Baker v. California Shipbuilding Corp.

73 F. Supp. 322, 1947 U.S. Dist. LEXIS 2299
CourtDistrict Court, S.D. California
DecidedApril 29, 1947
DocketNo. 5246
StatusPublished
Cited by7 cases

This text of 73 F. Supp. 322 (Baker v. California Shipbuilding Corp.) is published on Counsel Stack Legal Research, covering District Court, S.D. California primary law. Counsel Stack provides free access to over 12 million legal documents including statutes, case law, regulations, and constitutions.

Bluebook
Baker v. California Shipbuilding Corp., 73 F. Supp. 322, 1947 U.S. Dist. LEXIS 2299 (S.D. Cal. 1947).

Opinion

McCORMICK, District Judge.

All parties to this action have conceded that the defendant California Shipbuilding Corporation was at all relevant times in issue engaged in the building of ships for the United States Maritime Commission under cost plus fixed fee contracts.

It is also agreed between the litigants that all plaintiffs remaining in the case at this time, with the exception of one Jesse L. Sevy, were in their employment while working for the defendant shipbuilding company engaged in production of goods in interstate commerce within the meaning of the Fair Labor Standards Act, 29 U.S. C.A. § 201 et seq., at all times.

Broadly considered, the plaintiffs in this action fall into two categories: First, guards and firemen, respectively, and Second, other types of employment.

Primarily it should be noted that under the concrete record before us it should not be held in the light of the objectives of the Fair Labor Standards Act to require each plaintiff employee to appear personally and testify. The identification of the plaintiffs as similarly situated workers in defendant’s shipyard during the period of time relevant to this action has been established without dispute by the pleadings and proofs. Such factual certainty, being uncontroverted, warrants recovery by employees for all unpaid working time. Anderson v. Mt. Clemens Pottery Co., 328 U.S. 680, 66 S.Ct. 1187, 90 L.Ed. 1515; Culver v. Bell & Loffland, 9 Cir., 146 F.2d 29.

We have concluded that except as to the issue of “Exempt Classifications,” the only factors of. this controversy that are not mathematical are: (a) the compensable allowability of “reporting time,” (b) the sufficiency of proven “lunch eating time” as an offset item, (c) the effect attributable to the executed complete settlement agreement, (d) the preferential status of veterans on items otherwise outlawed, and (e) the deductibility of insufficiently authorized payment by defendant of wages to plaintiffs.

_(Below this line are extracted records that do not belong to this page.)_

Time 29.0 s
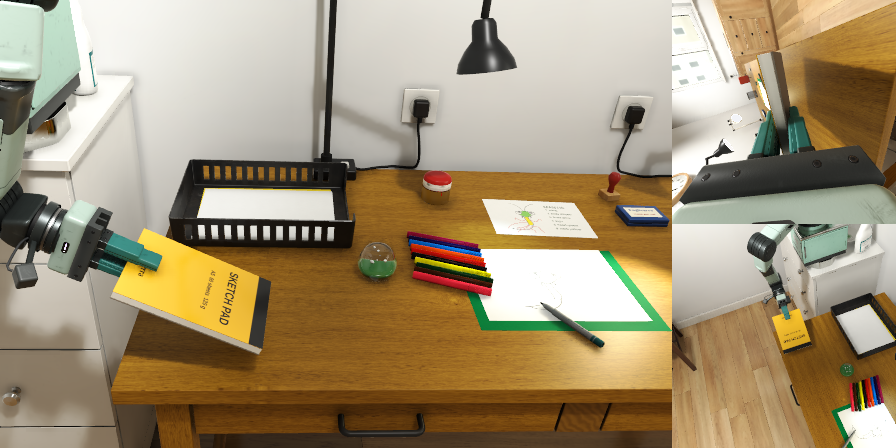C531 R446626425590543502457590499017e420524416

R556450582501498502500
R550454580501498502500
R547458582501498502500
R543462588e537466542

[325]*325Our conclusions upon each of the specifications just mentioned are as follows:

As to Guards and Firemen: The evidence shows that the guards were required to report thirty minutes before their shifts began. It is well settled that they are entitled to compensation therefor. Anderson v. Mt. Clemens Pottery Co., supra. This period was for roll call, reading of orders, and reaching the guard’s place of duty.

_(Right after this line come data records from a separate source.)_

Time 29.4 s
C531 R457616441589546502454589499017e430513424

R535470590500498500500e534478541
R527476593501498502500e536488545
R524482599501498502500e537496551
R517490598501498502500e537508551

The evidence also shows that the guards spasmodically took some time off for lunch during their regular shift, but the amount of time so consumed has been shown to be so indefinite and transitory as to make it impossible to ascertain with any degree of certainty a calculation to be applied as a setoff against reporting time, as the defendant claims.

It is also established under the record before us that firemen were required to report fifteen minutes in advance of their shift for roll call and orders.

The evidence shows that after the company changed over from a weekly to an hourly rate of pay for the shipyard workers settlements were made and releases for all amounts owing were executed between the defendant and each plaintiff herein. The basis of settlement was compensation for twenty minutes’ reporting time for both guards and firemen. These settlements are not legally binding on employees, and under applicable administrative regulations and decisions they may recover for any unpaid wages plus liquidated damages. D. A. Schulte, Inc., v. Gangi, 328 U.S. 108, 66 S.Ct. 925, 90 L.Ed. 1114, 167 A.L.R. 208; Brooklyn Savings Bank v. O’Neil, 324 U.S. 697, 65 S.Ct. 895, 89 L.Ed. 1296. However, we are of the opinion that the defendant should be allowed to set off all amounts paid under such releases against such sum as may be found to be lawfully due to the plaintiffs herein.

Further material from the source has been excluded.